Если бы Чернышевский последовательно развил высказанную здесь мысль, то ему пришлось бы совершенно отказаться от идеалистического взгляда, выраженного им в знакомой уже нам статье о причинах падения Рима. Но в том-то и дело, что подобные мысли высказываются у него лишь мимоходом и не получают дальнейшего развития. Высказывая их, он вовсе не видит надобности отказаться от исторического идеализма, и это происходит не от пристрастия к идеализму как философской теории. К этой теории Чернышевский вообще относится крайне отрицательно. Высказывая идеалистический взгляд на ход исторического развития, он продолжает считать себя последовательным материалистом. Он ошибается. Но его ошибка коренится в одном из главных недостатков материалистической системы Фейербаха. Маркс очень хорошо заметил: "Фейербах хочет иметь дело с конкретными объектами, действительно отличными от субъектов, существующих лишь в наших мыслях. Но он не доходит до взгляда на человеческую деятельность, как на предметную деятельность. Вот почему, в "Сущности христианства", он рассматривает, как истинно человеческую деятельность, только деятельность теоретическую…" [284]. Подобно своему учителю, Чернышевский тоже сосредоточивает свое внимание почти исключительно на "теоретической" деятельности человечества, вследствие чего умственное развитие и становится в его глазах самой глубокой причиной исторического движения. Читая его рассуждения о вреде насилия, можно подумать подчас, что он просто хочет дать несколько хороших советов человечеству И он, конечно, не прочь от того, чтобы дать хороший совет. Но то, что говорится им о насилии, имеет для него также и большое теоретическое значение. Он видит в насилии фактор, искажающий человеческую природу. А мы уже знаем, что человеческая природа была для него главной инстанцией, к которой он апеллировал в своем объяснении истории.

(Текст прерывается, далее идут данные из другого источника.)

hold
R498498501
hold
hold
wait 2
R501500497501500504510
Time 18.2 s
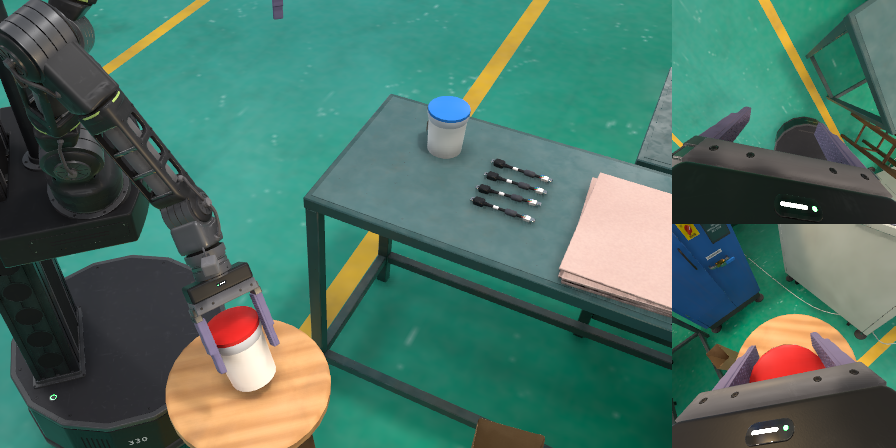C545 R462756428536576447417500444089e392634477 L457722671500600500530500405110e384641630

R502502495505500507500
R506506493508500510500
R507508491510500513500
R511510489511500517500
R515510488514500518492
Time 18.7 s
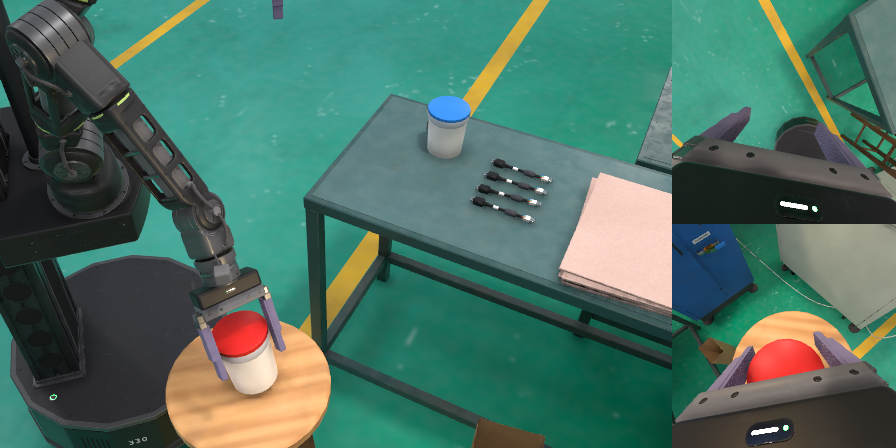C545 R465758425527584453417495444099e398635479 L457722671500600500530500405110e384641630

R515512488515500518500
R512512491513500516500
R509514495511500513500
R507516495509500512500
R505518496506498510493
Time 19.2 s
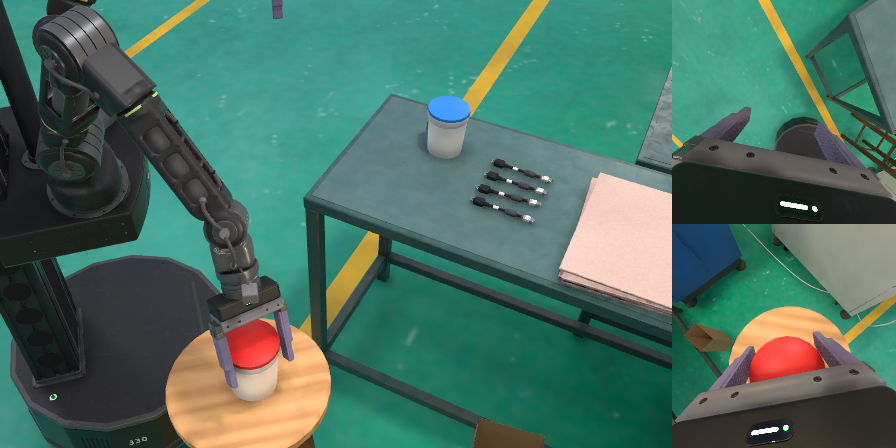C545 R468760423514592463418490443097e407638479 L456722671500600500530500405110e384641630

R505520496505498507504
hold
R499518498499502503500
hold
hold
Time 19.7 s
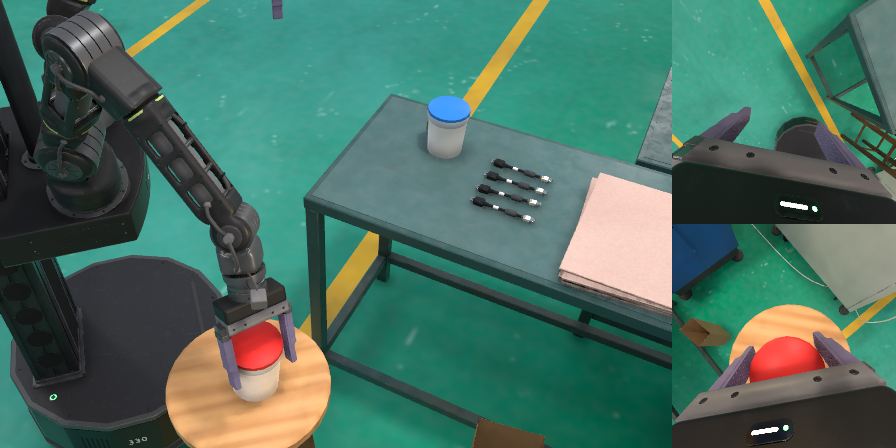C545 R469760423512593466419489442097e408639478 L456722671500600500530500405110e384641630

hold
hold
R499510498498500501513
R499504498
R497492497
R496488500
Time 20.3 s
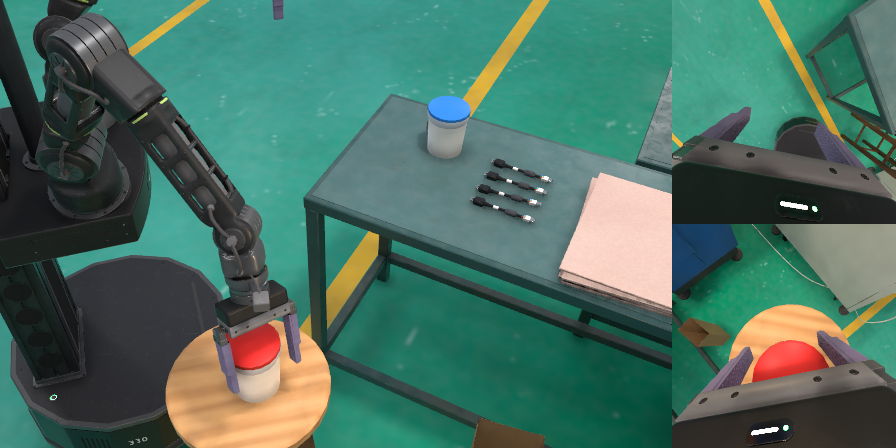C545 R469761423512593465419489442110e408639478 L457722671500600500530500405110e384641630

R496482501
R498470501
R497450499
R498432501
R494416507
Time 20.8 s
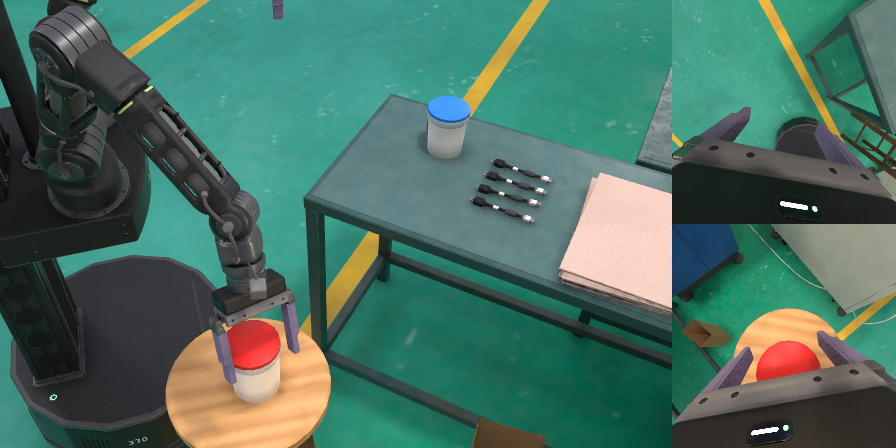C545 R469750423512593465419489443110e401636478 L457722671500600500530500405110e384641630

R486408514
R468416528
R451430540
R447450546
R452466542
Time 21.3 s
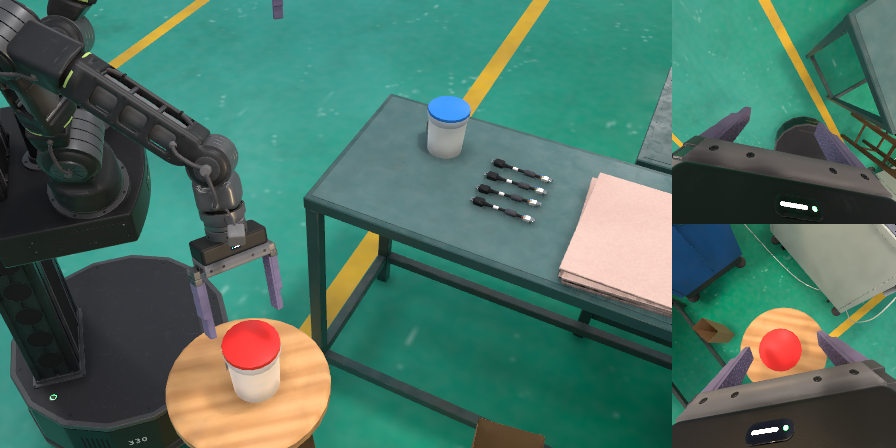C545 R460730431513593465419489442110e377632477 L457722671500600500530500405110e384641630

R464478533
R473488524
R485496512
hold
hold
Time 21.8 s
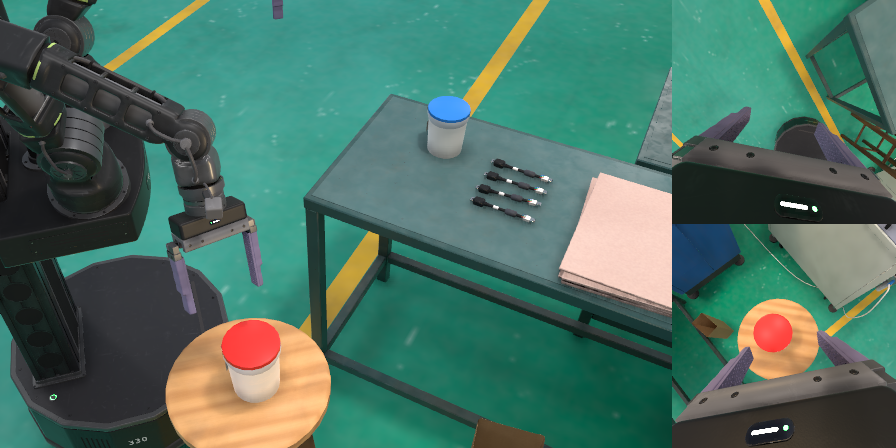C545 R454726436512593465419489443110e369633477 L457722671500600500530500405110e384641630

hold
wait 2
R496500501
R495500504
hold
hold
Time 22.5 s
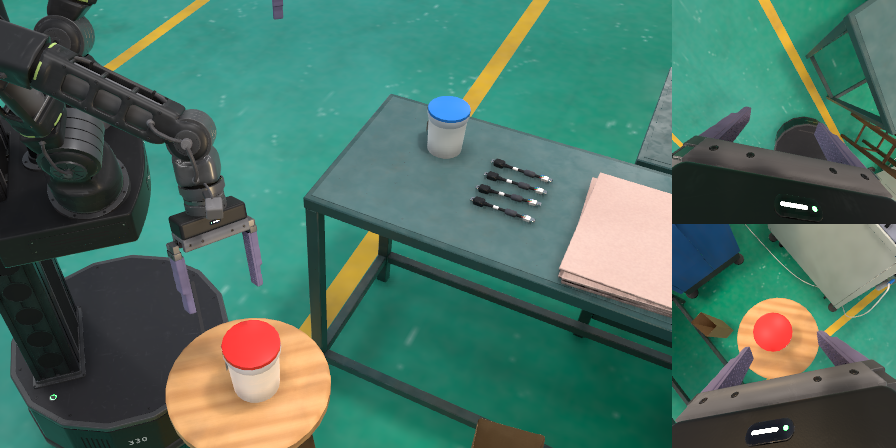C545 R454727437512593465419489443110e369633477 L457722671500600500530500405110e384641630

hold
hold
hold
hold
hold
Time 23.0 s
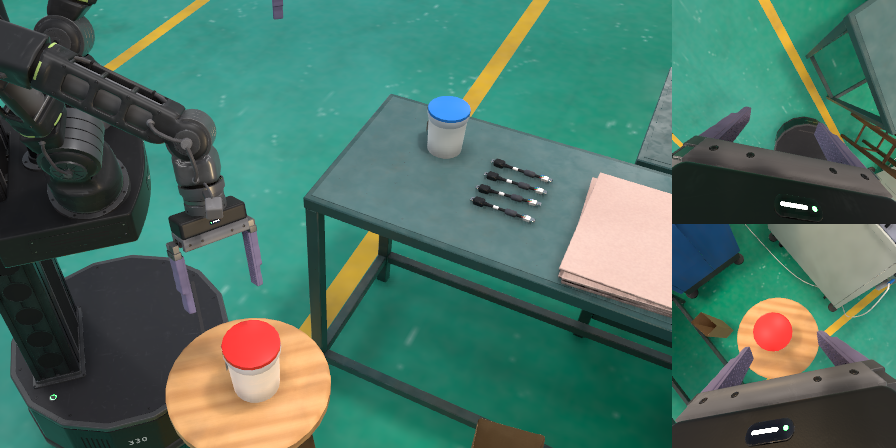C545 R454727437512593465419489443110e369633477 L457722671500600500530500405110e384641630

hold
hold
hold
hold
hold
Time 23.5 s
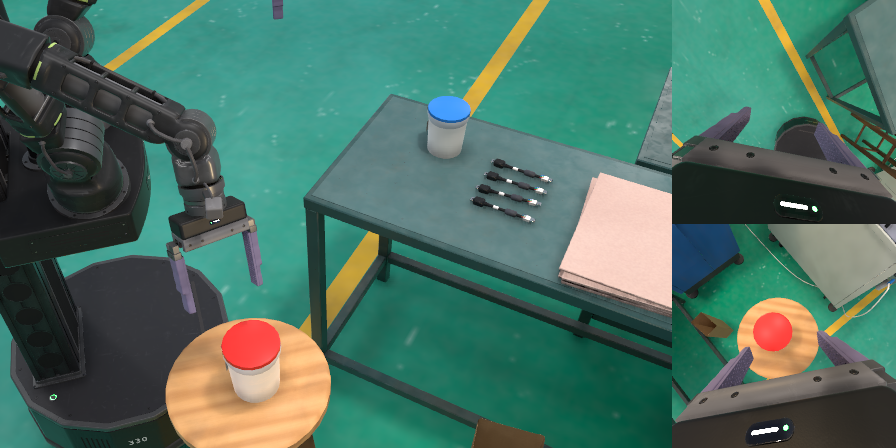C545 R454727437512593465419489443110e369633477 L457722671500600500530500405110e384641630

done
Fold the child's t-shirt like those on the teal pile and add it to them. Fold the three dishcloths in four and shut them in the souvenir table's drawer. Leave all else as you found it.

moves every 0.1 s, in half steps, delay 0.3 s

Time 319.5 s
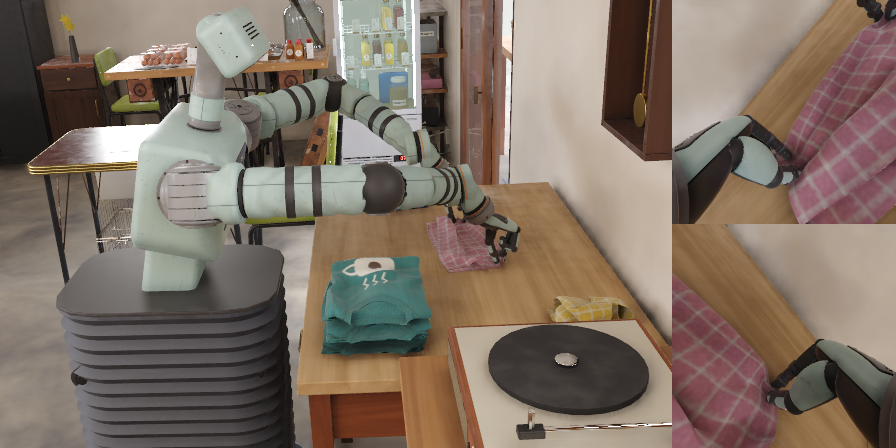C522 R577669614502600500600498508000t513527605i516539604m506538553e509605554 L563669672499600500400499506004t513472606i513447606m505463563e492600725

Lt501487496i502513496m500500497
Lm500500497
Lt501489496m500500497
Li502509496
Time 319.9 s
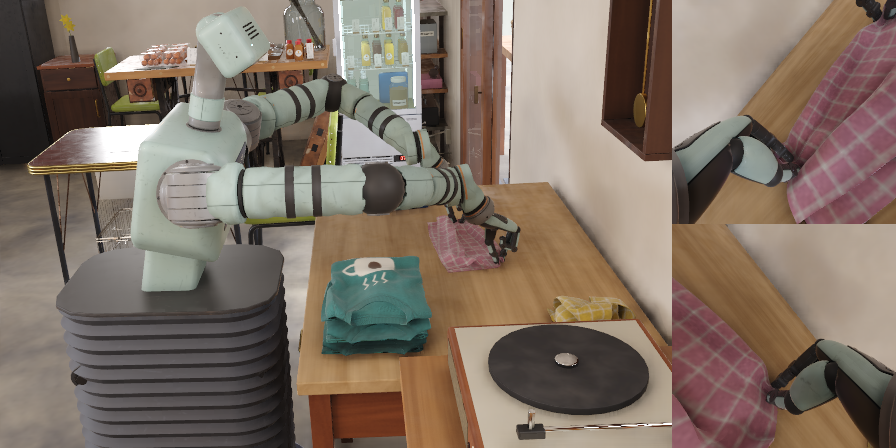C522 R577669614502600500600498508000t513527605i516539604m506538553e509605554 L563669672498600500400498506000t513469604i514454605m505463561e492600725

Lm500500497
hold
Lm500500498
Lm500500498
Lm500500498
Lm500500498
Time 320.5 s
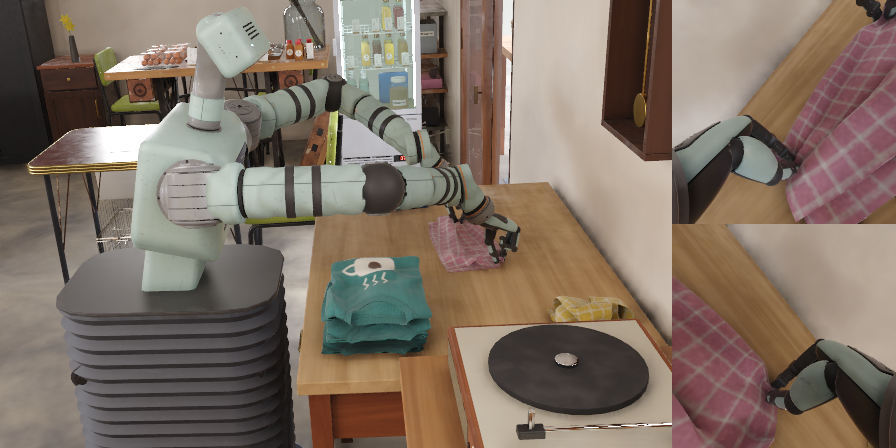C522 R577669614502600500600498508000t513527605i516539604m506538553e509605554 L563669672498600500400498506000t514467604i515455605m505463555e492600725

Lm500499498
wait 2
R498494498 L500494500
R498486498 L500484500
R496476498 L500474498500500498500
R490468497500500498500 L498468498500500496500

На человеческую природу, как и на все на свете, можно смотреть с различных точек зрения. Чернышевский смотрел на нее глазами материалиста. Но когда он пытался применить свое материалистическое понимание человеческой природы к объяснению истории, он в огромном большинстве случаев незаметно для себя приходил к идеалистическим выводам. Впрочем, это и раньше его нередко случалось с людьми, державшимися того материализма, который мы назовем домарксовским. Материалисты XVIII века тоже были идеалистами в истории.

В своих исторических соображениях Чернышевский исходит из той, несомненно материалистической, мысли, что человек есть животное, организм которого подчиняется известным законам физиологии. Физиология говорит, что для нормального хода жизни животного необходимо нормальное удовлетворение потребностей его организма: "она строго различает хороший ход функций организма от дурного; аппетит и результат его, своевременное принятие пищи в количестве, соответствующем надобностям организма, она относит к разряду фактов жизни, полезных для организма; голод и его результаты — к разряду фактов, вредящих организму" [285]. Вот это-то различение хорошего хода функций организма от дурного и применяется Чернышевским к истории. Насилие осуждается им как один из тех факторов, которые мешают хорошему ходу функций человеческого организма. Но каким же образом хороший или дурной ход функций человеческого организма может объяснить нам факт человеческого процесса? Вот каким.

"Физиология доказывает, что если организация человека не понизилась, а повысилась сравнительно с первоначальным своим состоянием, то ход жизни человеческого рода имел больше элементов, благоприятствовавших улучшению его организации, чем имевших тенденцию понижать ее. Исключительно этим преобладанием благоприятных для организма обстоятельств жизни над вредными для него объясняет физиология прогресс человека от первобытного состояния до того, сравнительно очень высокого развития умственных сил, когда он уж умел раскалывать кремни для приобретения себе орудий работы. Без сомнения, людям приходилось во времена этого прогресса много страдать от голода, от вредных явлений внешней природы, от ядовитых насекомых и змей, от сильных хищных зверей, от собственных нерассудительных поступков и от взаимных дурных отношений. Но как бы ни была велика сумма этих бедствий, она была меньше суммы фактов, полезных для человеческого организма. Если бы было иначе, то организация человека не повышалась бы, а портилась бы, он подвергался бы тому, что в зоологии называется деградацией, понижением организации" [286].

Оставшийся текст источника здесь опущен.